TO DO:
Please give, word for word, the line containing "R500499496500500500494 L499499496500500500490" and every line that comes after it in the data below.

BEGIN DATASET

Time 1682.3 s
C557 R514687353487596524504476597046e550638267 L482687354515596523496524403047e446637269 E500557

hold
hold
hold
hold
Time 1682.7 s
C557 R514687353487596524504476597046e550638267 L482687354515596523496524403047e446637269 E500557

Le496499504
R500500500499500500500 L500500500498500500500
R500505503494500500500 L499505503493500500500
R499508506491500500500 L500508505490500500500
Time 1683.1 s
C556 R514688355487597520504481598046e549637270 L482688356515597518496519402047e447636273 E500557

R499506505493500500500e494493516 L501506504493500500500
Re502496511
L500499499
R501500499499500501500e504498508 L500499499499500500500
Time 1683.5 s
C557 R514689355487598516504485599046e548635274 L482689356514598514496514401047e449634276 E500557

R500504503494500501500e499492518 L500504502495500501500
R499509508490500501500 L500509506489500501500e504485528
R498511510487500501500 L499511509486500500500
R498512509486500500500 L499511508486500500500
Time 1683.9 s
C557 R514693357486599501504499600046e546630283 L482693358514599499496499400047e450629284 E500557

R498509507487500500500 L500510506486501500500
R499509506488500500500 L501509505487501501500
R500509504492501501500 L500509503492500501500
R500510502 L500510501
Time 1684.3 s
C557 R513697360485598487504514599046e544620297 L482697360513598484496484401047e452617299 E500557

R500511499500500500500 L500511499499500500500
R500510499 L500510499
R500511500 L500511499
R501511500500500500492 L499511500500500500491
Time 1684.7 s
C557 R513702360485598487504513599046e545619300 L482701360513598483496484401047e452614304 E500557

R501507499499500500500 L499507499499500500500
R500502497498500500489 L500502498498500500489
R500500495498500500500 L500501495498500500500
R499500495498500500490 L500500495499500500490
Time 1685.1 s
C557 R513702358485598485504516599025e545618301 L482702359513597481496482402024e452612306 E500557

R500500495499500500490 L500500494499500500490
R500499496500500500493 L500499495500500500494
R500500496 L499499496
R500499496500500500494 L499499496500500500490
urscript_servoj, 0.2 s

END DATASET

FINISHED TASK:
R500499496500500500494 L499499496500500500490
urscript_servoj, 0.2 s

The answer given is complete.